Fri Dec 15 09:58:41 UTC 2023

On Wed, 6 Dec 2023 14:01:49 GMT, Fredrik Bredberg <fbredberg at openjdk.org> wrote:

> The SpinPause() function only returns 0 on bsd_aarch64 (i.e. macOS)
> 
> This PR initially meant to implement SpinPause() for macOS on AArch64 by copying the source from linux_aarch64, but after having some internal discussions, it seems like the most reasonable thing to do is to implement SpinPause() using a single inline yield instruction.
> 
> Tested successfully on macosx-aarch64 tier1-tier5.

Let’s zoom out and look at the big picture for a bit.

So yield is the obvious instruction dedicated for this purpose in the ISA, and has been for a very long time. I suppose early ARM chips didn’t have a whole lot of concurrency and implementing it wasn’t all that beneficial as you frankly didn’t spend considerable time spinning. And now we seemingly have come to a classic chicken and egg problem. Software people like us don’t want to use the obvious yield instruction intended for this exact purpose, because hardware vendors haven’t implemented it. And hardware vendors don’t want to implement it, because no software is using it.

It feels like we had a sort of similar situation with neon vs SVE. All hardware was running neon, and nobody was running SVE. That doesn’t make it very encouraging as a software developer to implement SVE support in software, for an imaginary chip that doesn’t exist. And the fact that software doesn’t implement SVE doesn’t make it very encouraging to implement it. Yet we did it because it was the right thing to do, and no benchmark thanked us for it.

In the short term, it would seem like a better idea to use ISB, if you look at micro benchmarks. But what we are doing then is IMO what we tell our Java users not to do, and for good reason. We say “don’t use Unsafe to expose JDK and JVM internals that you happen to know how it works today, but you don’t know how it will work tomorrow, so you can look like a winner in a microbenchmark”. We are looking past the intended ISA contract, and look at current implementations today, and finding that as a hack, the ISB instruction which was designed to deal with cross modifying code, and not at all designed for this, is currently a better fit for doing what the yield instruction should have done had it been implemented, as the current ISB implementation has a long latency. And then a couple of years later, when the next LTS is released, a the Apple M3 is released. And then by the time we hit bulk of mainstream adoption, maybe we cycle through M4 and M5, and perhaps we end up with a hy
 per threaded core with 4 threads per core, and the isb turns out to be a disaster as it impedes progress of the other threads on the core to avoid shared resources being tripped over by cross modifying code, which is the exact opposite behaviour of what a pause instruction should do.
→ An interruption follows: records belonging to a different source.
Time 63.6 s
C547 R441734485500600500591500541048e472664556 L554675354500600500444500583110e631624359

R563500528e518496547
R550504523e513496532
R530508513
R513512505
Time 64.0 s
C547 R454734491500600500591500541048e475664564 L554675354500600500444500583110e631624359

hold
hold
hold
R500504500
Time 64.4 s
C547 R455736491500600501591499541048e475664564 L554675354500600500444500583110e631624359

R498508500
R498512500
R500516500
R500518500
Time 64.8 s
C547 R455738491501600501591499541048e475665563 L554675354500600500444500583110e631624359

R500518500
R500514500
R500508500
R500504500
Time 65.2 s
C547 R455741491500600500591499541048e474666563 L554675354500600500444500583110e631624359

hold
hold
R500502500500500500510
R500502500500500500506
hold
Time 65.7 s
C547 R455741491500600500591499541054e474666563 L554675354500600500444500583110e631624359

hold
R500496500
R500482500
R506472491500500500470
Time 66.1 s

Or maybe it won’t happen and everything is fine. The point is that *we don’t know*.

We are now in a situation where on MacOS the spinning hint does nothing. There is no cost over the baseline of making that spinning hint bind to the obvious yield instruction. It might not do a lot on Apple silicon today, and as of today, isb would probably yield better results (pun intended). But we don’t have to choose ISB just because it looks better today. We can instead be bold and break the chicken and egg situation, and use yield. Then the ball is on the HW court to do the right thing.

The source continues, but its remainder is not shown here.